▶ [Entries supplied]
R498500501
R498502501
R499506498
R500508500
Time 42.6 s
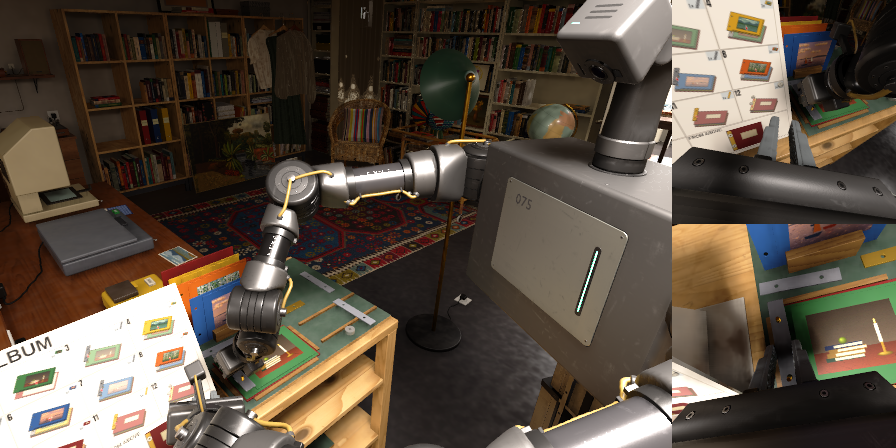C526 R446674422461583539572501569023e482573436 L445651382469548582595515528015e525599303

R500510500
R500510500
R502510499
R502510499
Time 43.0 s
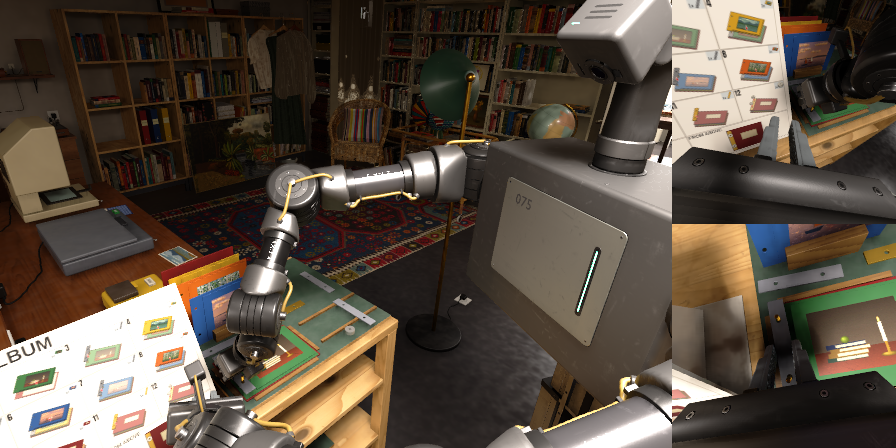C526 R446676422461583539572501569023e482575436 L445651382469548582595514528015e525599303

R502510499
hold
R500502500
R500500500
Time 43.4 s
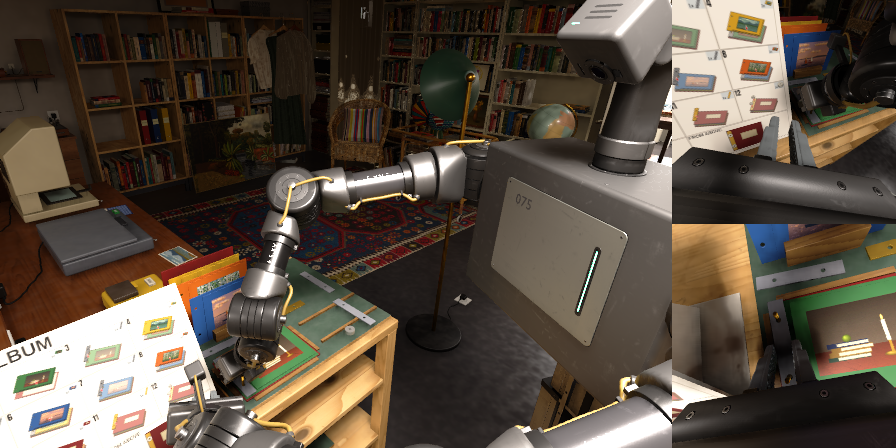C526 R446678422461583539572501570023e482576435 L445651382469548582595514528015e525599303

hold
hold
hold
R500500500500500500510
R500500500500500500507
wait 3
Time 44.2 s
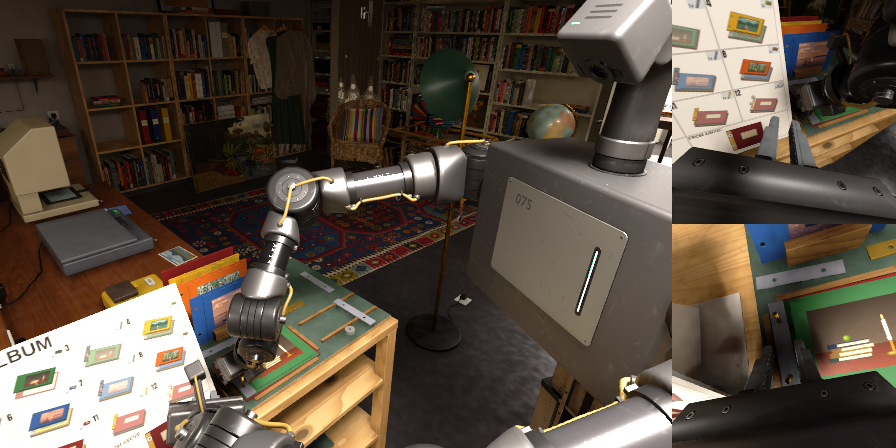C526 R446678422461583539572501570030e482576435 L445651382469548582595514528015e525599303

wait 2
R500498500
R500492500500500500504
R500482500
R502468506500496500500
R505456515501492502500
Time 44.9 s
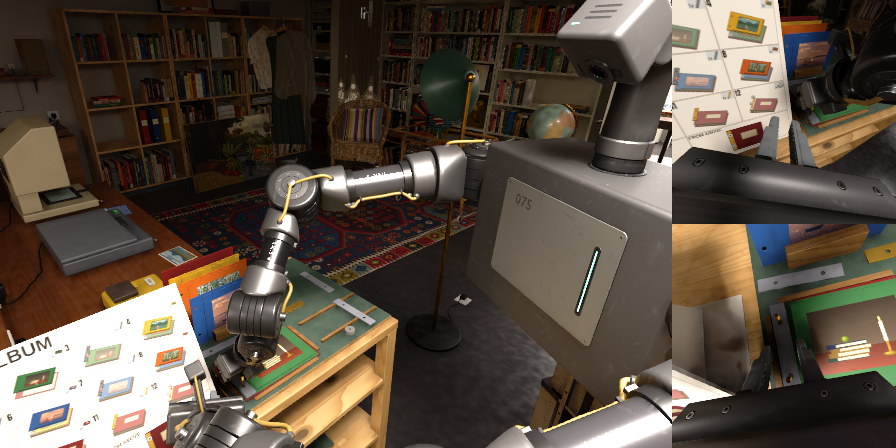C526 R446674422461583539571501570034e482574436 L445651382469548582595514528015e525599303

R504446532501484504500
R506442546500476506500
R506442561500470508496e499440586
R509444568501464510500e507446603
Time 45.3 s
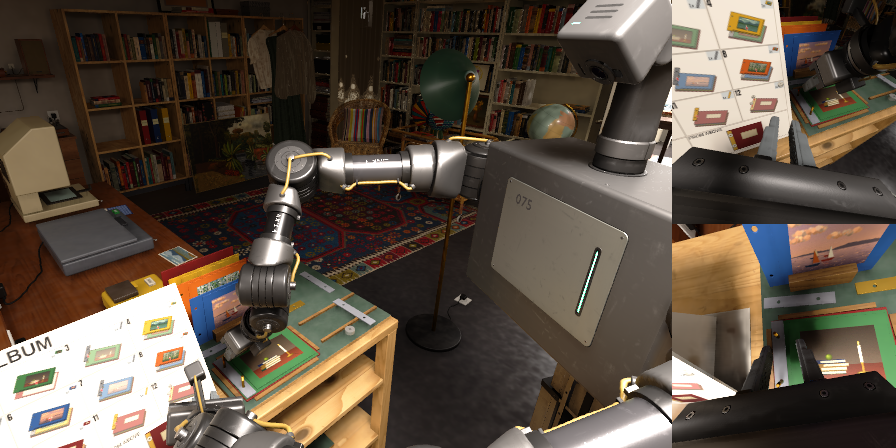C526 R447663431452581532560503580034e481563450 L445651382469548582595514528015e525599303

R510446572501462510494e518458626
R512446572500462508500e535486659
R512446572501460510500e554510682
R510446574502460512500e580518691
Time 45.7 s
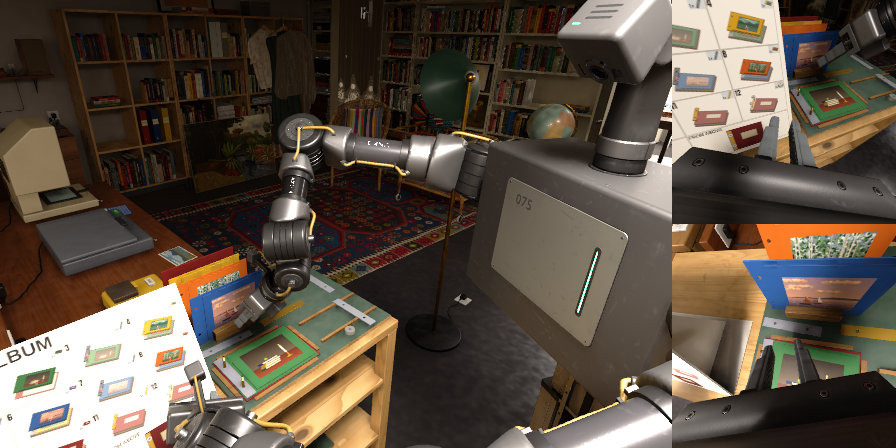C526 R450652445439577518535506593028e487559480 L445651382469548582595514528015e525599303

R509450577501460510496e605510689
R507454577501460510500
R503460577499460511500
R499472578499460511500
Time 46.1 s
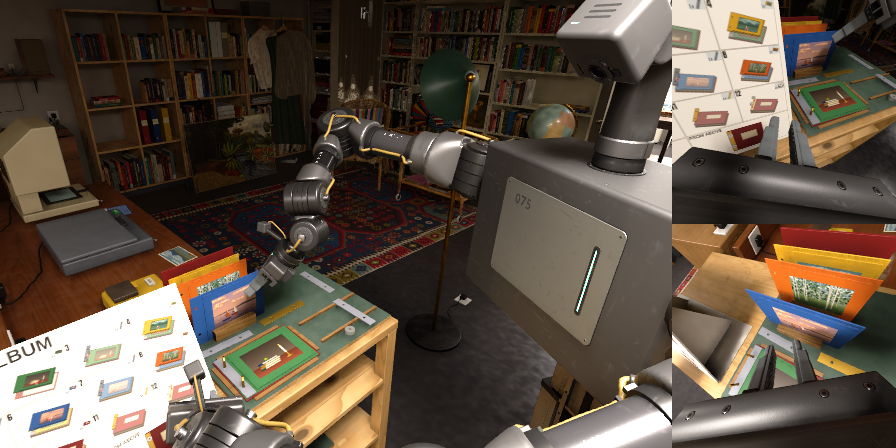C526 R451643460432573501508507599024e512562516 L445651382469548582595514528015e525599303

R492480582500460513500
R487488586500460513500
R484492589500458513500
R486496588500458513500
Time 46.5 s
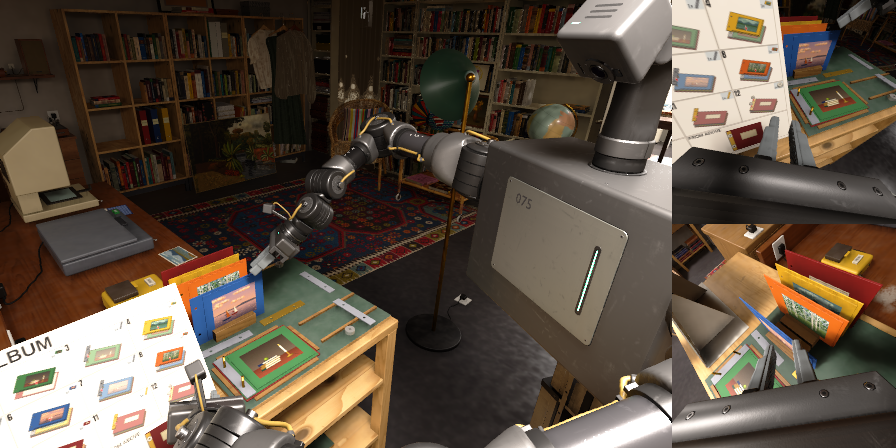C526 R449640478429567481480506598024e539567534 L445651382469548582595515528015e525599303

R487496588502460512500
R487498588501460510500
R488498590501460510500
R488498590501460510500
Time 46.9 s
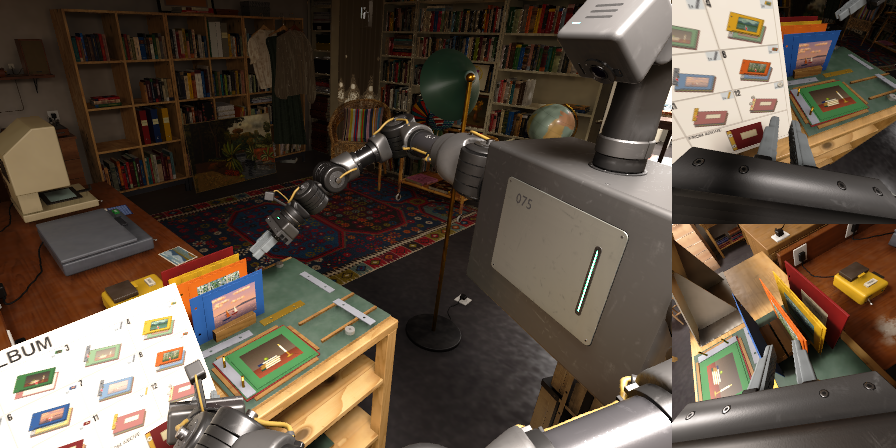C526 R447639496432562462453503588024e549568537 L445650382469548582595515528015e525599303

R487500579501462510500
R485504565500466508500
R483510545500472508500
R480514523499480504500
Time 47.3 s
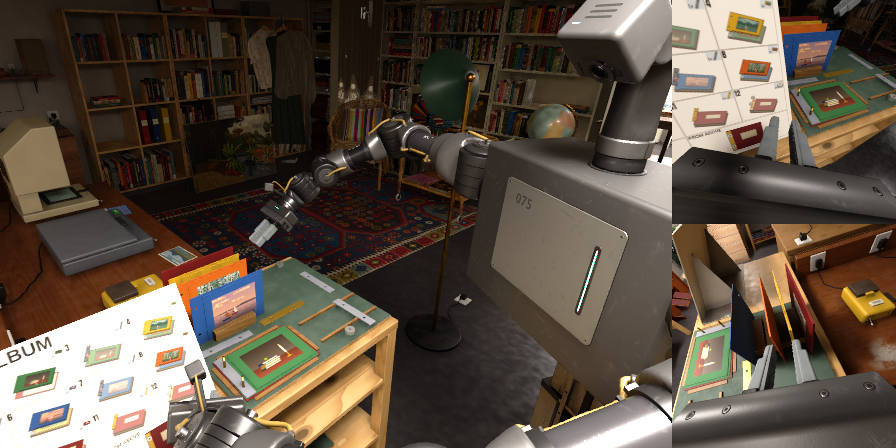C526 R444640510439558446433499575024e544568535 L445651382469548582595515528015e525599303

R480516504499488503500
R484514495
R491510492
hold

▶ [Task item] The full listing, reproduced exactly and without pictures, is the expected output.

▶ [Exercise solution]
R498500501
R498502501
R499506498
R500508500
Time 42.6 s
C526 R446674422461583539572501569023e482573436 L445651382469548582595515528015e525599303

R500510500
R500510500
R502510499
R502510499
Time 43.0 s
C526 R446676422461583539572501569023e482575436 L445651382469548582595514528015e525599303

R502510499
hold
R500502500
R500500500
Time 43.4 s
C526 R446678422461583539572501570023e482576435 L445651382469548582595514528015e525599303

hold
hold
hold
R500500500500500500510
R500500500500500500507
wait 3
Time 44.2 s
C526 R446678422461583539572501570030e482576435 L445651382469548582595514528015e525599303

wait 2
R500498500
R500492500500500500504
R500482500
R502468506500496500500
R505456515501492502500
Time 44.9 s
C526 R446674422461583539571501570034e482574436 L445651382469548582595514528015e525599303

R504446532501484504500
R506442546500476506500
R506442561500470508496e499440586
R509444568501464510500e507446603
Time 45.3 s
C526 R447663431452581532560503580034e481563450 L445651382469548582595514528015e525599303

R510446572501462510494e518458626
R512446572500462508500e535486659
R512446572501460510500e554510682
R510446574502460512500e580518691
Time 45.7 s
C526 R450652445439577518535506593028e487559480 L445651382469548582595514528015e525599303

R509450577501460510496e605510689
R507454577501460510500
R503460577499460511500
R499472578499460511500
Time 46.1 s
C526 R451643460432573501508507599024e512562516 L445651382469548582595514528015e525599303

R492480582500460513500
R487488586500460513500
R484492589500458513500
R486496588500458513500
Time 46.5 s
C526 R449640478429567481480506598024e539567534 L445651382469548582595515528015e525599303

R487496588502460512500
R487498588501460510500
R488498590501460510500
R488498590501460510500
Time 46.9 s
C526 R447639496432562462453503588024e549568537 L445650382469548582595515528015e525599303

R487500579501462510500
R485504565500466508500
R483510545500472508500
R480514523499480504500
Time 47.3 s
C526 R444640510439558446433499575024e544568535 L445651382469548582595515528015e525599303

R480516504499488503500
R484514495
R491510492
hold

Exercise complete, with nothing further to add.